March 10, 2015 / 4:50 PM / 4 years ago

Egan funeral pays homage to late cardinal for his humility

NEW YORK (Reuters) - Roman Catholic Cardinal Edward Egan, the retired archbishop of New York who helped sustain the city after the Sept. 11, 2001, attacks, was remembered for his humility at his funeral on Tuesday before a crowd filling St. Patrick’s Cathedral.

A woman prays during a viewing for the late Cardinal Edward Egan, Archbishop-Emeritus, during a viewing at St. Patrick's Cathedral in midtown Manhattan in New York, March 9, 2015. REUTERS/Brendan McDermid

New York Governor Andrew Cuomo, Mayor Bill de Blasio, and former mayors Michael Bloomberg, Rudy Giuliani and David Dinkins joined hundreds of clergy at a funeral mass led by Egan’s successor, Cardinal Timothy Dolan.

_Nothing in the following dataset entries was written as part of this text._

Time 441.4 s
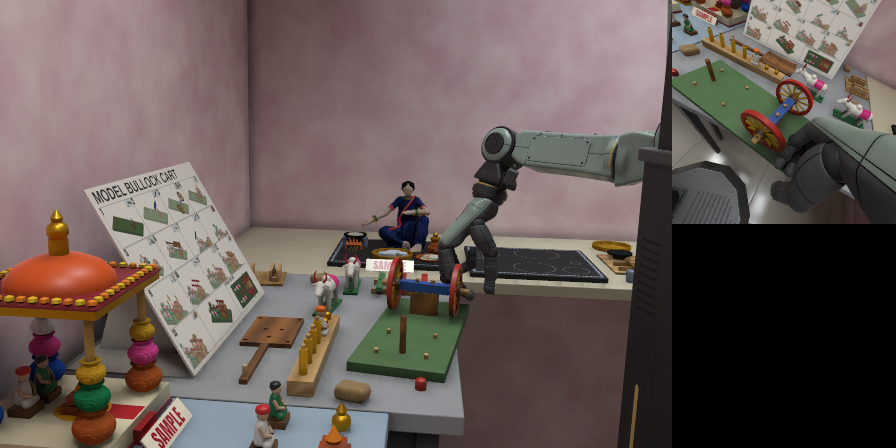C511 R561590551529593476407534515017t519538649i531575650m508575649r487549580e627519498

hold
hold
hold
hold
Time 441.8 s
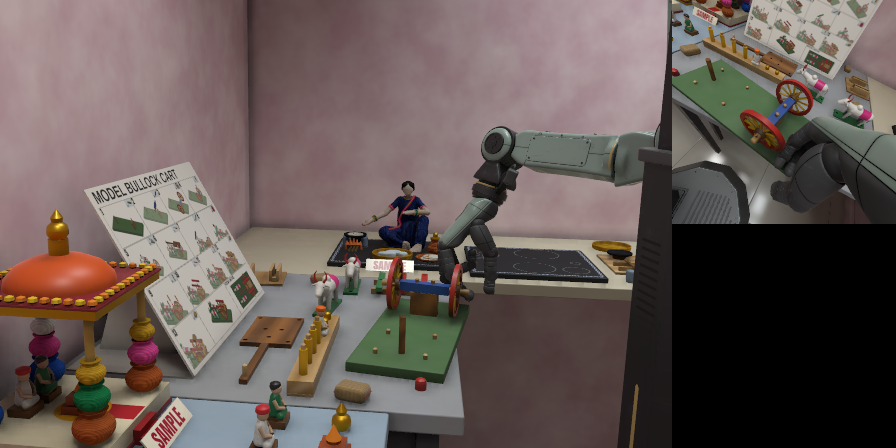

Noting Egan’s aversion for eulogies, Dolan recalled his predecessor’s wish for a funeral focusing on the church rather than on himself.

“A eulogy would be so easy and natural, but he’d have none of it, and simply want us to confess our faith in God, rather than our gratitude to him, our departed Cardinal,” said Dolan, overlooking Egan’s casket, which was draped with a white and gold cloth at the front of the packed church, which seats 2,500.

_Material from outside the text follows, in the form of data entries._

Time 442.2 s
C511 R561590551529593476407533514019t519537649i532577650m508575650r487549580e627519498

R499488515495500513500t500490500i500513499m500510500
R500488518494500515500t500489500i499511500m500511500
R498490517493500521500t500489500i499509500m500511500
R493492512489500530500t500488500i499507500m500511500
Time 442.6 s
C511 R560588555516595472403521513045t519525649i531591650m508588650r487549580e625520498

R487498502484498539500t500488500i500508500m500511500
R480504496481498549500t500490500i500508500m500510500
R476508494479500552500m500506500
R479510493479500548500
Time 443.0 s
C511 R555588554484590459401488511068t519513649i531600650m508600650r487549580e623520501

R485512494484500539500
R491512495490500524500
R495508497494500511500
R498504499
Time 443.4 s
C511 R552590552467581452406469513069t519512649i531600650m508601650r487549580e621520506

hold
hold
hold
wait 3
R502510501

The ceremony included choirs, bagpipers, drummers, and Metropolitan Opera soloists Renée Fleming and Matthew Polenzani.

Egan, the ninth Roman Catholic archbishop of New York, was entombed in St. Patrick’s crypt alongside his predecessors. He died last week of cardiac arrest at age 82.

Born in Oak Park, Illinois, in 1932, Egan was ordained as a priest in 1957. He served as archbishop of New York, home to about 2.6 million parishioners, from 2000 until his retirement in 2009.

As spiritual head of Roman Catholics in New York, his tenure was marked by the Sept. 11 attacks on the World Trade Center during which he won accolades for his work. After the attacks, he presided over as many as three funerals a day.

The church leader also drew fire for his fierce managerial style as he closed or merged many churches and parishes to restore financial stability to the debt-ridden archdiocese.

He also encountered criticism for his handling of allegations of sexual abuse by priests while serving as bishop of the Diocese of Bridgeport, Connecticut, from 1988 to 2000.

Critics said Egan was slow to act and allowed offending priests to continue working.

The diocese later agreed to pay nearly $40 million in settlements to dozens of people who claimed to have been abused by priests since the 1960s.

Egan first apologized, saying in a letter to parishioners that he was “deeply sorry.” After retiring in 2009, he retracted his apology, saying that he had done nothing wrong.